Bundesarbeitsgericht Urteil24.02.2011
BAG: Keine Kündigung wegen Arbeitsverweigerung aus GlaubensgründenArbeitsgeber muss zunächst prüfen, ob Betrieb andere Tätigkeit bietet, die mit Religionsansichten des Arbeitnehmers vereinbar ist
Weigert sich ein Arbeitnehmer aus religiösen Gründen, eine Arbeitsaufgabe zu erfüllen, zu der er sich vertraglich verpflichtet hat, kann dies eine Kündigung durch den Arbeitgeber rechtfertigen. Voraussetzung ist, dass keine naheliegenden anderen Beschäftigungsmöglichkeiten bestehen. Dies geht aus einer Entscheidung des Bundesarbeitsgerichts hervor.

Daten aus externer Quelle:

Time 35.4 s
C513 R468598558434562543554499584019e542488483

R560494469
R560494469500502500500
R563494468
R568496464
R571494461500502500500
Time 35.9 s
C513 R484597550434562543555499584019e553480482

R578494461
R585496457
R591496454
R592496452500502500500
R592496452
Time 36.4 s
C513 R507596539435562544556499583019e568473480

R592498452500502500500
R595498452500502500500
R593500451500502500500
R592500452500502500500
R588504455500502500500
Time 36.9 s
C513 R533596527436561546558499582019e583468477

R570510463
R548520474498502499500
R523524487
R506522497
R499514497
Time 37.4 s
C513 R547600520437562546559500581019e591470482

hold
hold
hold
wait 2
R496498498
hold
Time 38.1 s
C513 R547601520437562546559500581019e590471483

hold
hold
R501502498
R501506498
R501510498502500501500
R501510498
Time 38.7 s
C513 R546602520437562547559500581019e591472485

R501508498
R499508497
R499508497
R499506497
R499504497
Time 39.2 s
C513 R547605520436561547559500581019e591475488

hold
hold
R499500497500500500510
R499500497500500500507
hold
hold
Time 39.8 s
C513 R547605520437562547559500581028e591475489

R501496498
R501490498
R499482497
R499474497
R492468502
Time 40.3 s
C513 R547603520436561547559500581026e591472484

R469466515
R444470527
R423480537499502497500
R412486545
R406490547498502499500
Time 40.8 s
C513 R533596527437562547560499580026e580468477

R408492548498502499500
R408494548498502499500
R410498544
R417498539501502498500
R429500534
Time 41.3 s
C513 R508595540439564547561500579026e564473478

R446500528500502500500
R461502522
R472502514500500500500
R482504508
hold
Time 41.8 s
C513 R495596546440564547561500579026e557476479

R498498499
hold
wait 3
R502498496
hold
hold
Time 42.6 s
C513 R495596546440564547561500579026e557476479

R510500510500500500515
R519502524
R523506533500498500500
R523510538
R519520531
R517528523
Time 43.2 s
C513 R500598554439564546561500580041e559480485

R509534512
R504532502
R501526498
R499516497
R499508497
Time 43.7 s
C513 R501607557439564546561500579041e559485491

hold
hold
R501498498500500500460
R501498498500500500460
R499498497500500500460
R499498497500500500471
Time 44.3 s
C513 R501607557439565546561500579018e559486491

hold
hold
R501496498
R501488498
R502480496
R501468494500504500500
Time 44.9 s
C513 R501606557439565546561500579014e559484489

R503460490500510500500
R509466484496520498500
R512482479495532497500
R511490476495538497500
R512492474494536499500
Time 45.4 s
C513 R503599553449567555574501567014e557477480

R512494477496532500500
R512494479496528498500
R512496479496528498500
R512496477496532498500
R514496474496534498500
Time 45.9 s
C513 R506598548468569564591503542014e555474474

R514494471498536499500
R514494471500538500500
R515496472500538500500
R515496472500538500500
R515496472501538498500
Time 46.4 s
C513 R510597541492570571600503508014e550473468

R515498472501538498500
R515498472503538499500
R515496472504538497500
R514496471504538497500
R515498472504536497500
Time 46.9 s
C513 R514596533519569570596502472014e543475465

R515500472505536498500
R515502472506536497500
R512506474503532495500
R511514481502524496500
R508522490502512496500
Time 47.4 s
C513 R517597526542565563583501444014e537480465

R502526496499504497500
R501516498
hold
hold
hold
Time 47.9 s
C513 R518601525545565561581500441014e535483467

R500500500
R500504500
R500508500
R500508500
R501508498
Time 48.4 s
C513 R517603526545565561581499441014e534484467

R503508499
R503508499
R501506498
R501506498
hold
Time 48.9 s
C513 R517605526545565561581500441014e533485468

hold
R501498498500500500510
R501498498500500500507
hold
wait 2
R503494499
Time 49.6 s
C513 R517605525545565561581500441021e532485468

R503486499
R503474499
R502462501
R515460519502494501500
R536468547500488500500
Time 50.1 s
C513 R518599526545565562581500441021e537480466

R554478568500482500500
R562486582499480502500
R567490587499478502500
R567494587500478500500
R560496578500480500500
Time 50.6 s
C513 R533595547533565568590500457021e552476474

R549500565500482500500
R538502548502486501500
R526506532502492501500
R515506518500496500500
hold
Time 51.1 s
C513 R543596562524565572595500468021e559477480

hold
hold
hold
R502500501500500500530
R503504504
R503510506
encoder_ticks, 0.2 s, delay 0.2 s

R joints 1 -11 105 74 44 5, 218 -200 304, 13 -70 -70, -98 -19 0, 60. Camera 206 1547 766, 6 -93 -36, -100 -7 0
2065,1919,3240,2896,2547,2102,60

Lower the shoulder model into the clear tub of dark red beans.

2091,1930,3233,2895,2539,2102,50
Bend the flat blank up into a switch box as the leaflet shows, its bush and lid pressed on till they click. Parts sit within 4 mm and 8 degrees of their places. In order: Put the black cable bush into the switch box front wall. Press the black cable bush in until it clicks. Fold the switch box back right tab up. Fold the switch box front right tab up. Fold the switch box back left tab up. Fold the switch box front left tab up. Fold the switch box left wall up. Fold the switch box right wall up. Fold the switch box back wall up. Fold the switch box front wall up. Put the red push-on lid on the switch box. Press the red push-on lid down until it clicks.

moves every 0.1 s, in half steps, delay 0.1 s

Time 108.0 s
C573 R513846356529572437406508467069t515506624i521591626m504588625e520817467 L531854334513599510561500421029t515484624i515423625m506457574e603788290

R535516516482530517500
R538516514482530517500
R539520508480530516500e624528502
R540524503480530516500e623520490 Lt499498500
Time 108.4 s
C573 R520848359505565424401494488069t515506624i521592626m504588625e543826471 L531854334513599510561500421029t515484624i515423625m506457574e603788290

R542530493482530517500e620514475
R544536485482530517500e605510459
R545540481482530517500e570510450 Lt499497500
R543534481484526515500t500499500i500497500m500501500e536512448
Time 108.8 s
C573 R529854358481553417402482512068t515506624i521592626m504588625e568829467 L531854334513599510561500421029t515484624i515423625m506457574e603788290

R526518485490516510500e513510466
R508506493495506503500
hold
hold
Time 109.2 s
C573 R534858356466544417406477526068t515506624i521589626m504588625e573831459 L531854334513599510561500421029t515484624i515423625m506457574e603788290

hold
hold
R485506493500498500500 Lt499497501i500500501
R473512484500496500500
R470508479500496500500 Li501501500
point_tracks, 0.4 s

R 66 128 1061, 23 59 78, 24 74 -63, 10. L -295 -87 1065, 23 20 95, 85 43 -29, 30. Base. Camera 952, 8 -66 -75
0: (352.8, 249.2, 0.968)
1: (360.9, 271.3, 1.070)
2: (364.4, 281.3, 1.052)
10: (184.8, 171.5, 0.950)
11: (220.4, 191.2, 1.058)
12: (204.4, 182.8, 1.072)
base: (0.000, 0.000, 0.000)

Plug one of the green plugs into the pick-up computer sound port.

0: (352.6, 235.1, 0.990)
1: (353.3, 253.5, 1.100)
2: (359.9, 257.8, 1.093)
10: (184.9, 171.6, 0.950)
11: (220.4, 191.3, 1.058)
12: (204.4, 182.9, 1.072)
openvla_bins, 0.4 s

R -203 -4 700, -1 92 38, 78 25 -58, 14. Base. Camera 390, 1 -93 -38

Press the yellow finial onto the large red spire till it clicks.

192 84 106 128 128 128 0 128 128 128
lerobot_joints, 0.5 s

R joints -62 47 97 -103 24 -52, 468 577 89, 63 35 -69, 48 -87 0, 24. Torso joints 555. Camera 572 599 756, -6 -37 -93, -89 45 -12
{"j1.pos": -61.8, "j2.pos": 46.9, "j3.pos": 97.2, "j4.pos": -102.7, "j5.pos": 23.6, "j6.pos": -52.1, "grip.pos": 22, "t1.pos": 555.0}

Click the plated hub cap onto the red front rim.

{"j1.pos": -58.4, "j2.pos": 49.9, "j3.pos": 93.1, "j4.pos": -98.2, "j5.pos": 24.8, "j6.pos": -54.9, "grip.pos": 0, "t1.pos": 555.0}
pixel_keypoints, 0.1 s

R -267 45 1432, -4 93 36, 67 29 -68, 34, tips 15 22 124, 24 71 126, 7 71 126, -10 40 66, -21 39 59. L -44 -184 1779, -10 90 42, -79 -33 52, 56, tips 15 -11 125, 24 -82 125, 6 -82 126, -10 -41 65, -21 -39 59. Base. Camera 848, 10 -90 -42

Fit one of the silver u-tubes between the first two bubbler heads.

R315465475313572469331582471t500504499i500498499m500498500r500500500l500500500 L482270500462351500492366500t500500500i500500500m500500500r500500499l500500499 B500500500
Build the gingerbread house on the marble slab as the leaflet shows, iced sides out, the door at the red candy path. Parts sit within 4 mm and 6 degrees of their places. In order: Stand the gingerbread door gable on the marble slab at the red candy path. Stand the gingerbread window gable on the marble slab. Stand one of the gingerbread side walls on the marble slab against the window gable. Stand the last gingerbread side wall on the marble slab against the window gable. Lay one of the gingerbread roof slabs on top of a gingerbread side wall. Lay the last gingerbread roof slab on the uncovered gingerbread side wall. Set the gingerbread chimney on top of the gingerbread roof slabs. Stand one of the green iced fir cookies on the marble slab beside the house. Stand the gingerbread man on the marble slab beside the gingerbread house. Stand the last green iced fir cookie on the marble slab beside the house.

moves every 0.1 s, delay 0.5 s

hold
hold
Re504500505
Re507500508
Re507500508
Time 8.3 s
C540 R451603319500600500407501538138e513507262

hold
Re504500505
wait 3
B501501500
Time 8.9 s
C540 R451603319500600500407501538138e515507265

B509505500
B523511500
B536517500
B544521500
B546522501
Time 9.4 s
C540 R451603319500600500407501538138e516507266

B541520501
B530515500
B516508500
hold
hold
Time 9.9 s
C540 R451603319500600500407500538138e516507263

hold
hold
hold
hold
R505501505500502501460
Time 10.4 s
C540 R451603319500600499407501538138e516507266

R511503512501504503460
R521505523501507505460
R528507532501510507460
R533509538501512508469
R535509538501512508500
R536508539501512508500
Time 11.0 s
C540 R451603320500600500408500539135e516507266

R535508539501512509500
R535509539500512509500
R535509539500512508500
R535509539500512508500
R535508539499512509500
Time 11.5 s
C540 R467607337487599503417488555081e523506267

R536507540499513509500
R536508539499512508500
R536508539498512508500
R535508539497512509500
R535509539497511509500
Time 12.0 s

Der Kläger des zugrunde liegenden Fall ist gläubiger Moslem. Er war seit 1994 als Mitarbeiter eines großen Warenhauses tätig. Seit dem Jahr 2003 wurde er als „Ladenhilfe“ beschäftigt. Im Februar 2008 weigerte er sich, im Getränkebereich zu arbeiten. Er berief sich auf seinen Glauben, der ihm jegliche Mitwirkung bei der Verbreitung von Alkoholika verbiete. Die Beklagte kündigte daraufhin das Arbeitsverhältnis.
Arbeitnehmer muss religiöse Gründe genau aufzeigen, die ihn an Ausführung seiner Tätigkeiten hindern
Das Bundesarbeitsgericht hob die Entscheidung des Landesarbeitsgerichts Schleswig-Holstein auf, das die - ordentliche - Kündigung des Arbeitsverhältnisses für wirksam erachtet hat. Das Bundesarbeitsgericht führte aus, dass ein als „Ladenhilfe“ in einem Einzelhandelsmarkt beschäftigter Arbeitnehmer mit der Zuweisung von Arbeitsaufgaben rechnen muss, die den Umgang mit Alkoholika erfordern. Macht er geltend, aus religiösen Gründen an der Ausübung vertraglich geschuldeter Tätigkeiten gehindert zu sein, muss er dem Arbeitgeber mitteilen, worin genau die religiösen Gründe bestehen, und aufzeigen, an welchen Tätigkeiten er sich gehindert sieht. Besteht für den Arbeitgeber im Rahmen der von ihm zu bestimmenden betrieblichen Organisation die Möglichkeit einer vertragsgemäßen Beschäftigung, die den religionsbedingten Einschränkungen Rechnung trägt, muss er dem Arbeitnehmer diese Tätigkeit zuweisen.
Bundesarbeitsgericht weist Sache zur weiteren Klärung zurück ans Landesarbeitsgericht
Die Revision des Klägers führte zur Zurückverweisung der Sache an das Landesarbeitsgericht. Ob die Weigerung des Klägers, in der Getränkeabteilung zu arbeiten, der Beklagten einen Grund zur Kündigung gab, steht noch nicht fest und bedarf der weiteren Sachaufklärung. Den Darlegungen des Klägers lässt sich nicht hinreichend deutlich entnehmen, welche Tätigkeiten ihm seine religiöse Überzeugung verbietet. Dementsprechend kann auch nicht abschließend beurteilt werden, ob es der Beklagten möglich war, dem Kläger eine andere Arbeit zu übertragen.